In September 1940, the HMT Dunera arrived in Sydney with a passenger manifest of over 2500 Germans and Austrians who had escaped Hitler’s Nazi regime attempting to settle initially in the U.K.
But treated as potential enemy aliens, the men were interned in camps with those on the Dunera marked for detention in Australia.
The exhibtion focuses on the story of the Dunera Boys told through their letters, art and music most of which are drawn from the Library’s assets.
Many of the ship’s passengers were Jewish and had been interned in Britain. But as the ship began its journey from Liverpool to Sydney, plans were underway to change the internment laws in the U.K….but tall too late to prevent the ship’s departure.
The passengers found their camps in Australia a great deal more comfortable than the vessel which transported them here. The Dunera was overcrowded and sanitary conditions were poor.
Life in the camps was not unpleasant as the internees found artistic pursuits to help pass the time through music, literature, art and study. The new exhibition displays many examples of the results of the internees’ creative efforts.
Among the visitors to the exhibition on its opening day were two Dunera boys both with the family name Brent who are not related and did not know each other until yesterday.
Bern Brent told media that his memores were not very pleasant. But the 86-yr-old survivor said that that he studied in the camps and resulting in attaining a degree in teaching.
Library spokesperson Sally Hopman told J-Wire: “There has been huge interest in this exhibtion with many people from around the world seeking to track long-lost relatives. It has touched people’s hearts.”
She added that the September 70th anniversary was in its planning stages.
For those that are interested, there is a movie that was made called “The Dunera Boys”. While I can’t be sure of the factional information, I’m sure that it will give you some understanding of that part of our Australian history.
Dear everyone
I think this is very good I didn’t know about the Dunera boys.
We need to know our history
There was a lot of immigration and happening around the war years and in the 1950’s there is a lot of european immigrants in Albany Western Australia and seems to be a lot with jewish heriatage or they are just discovering the roots.
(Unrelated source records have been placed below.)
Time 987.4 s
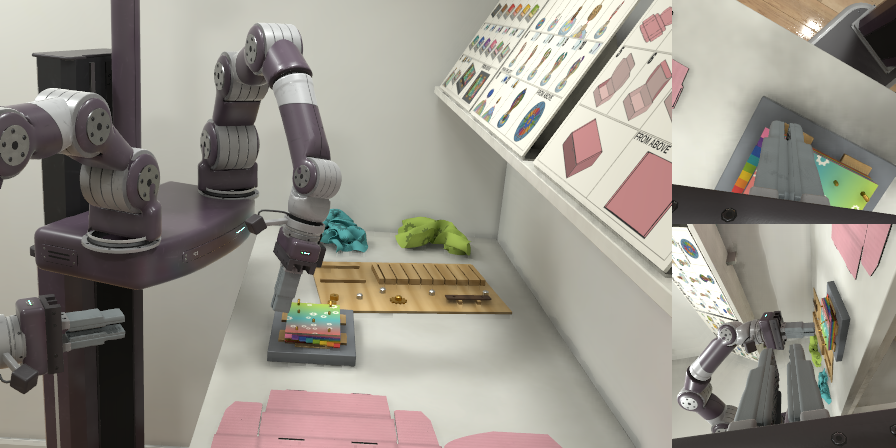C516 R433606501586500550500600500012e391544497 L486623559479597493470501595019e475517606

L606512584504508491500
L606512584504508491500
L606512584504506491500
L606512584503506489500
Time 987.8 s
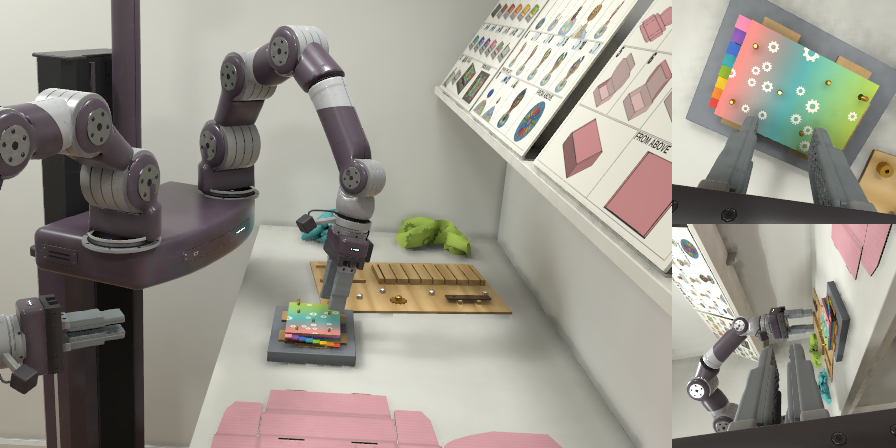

A lot of people have amazing war stories.
One guy was in yugoslavia and he was a young man in the army but he had to be in a German factory when the nazi took over the country.
He use to put the detonators in the bombs. he made sure everyone didn’t work.
that was his war effort. another one he was a british pilot and he was shot down in Germany and put in a consecration camp he was supposedly shot and was in a pit with all the Jewish people who had been shot. He waited and played dead and got out alive and his family live in Albany now.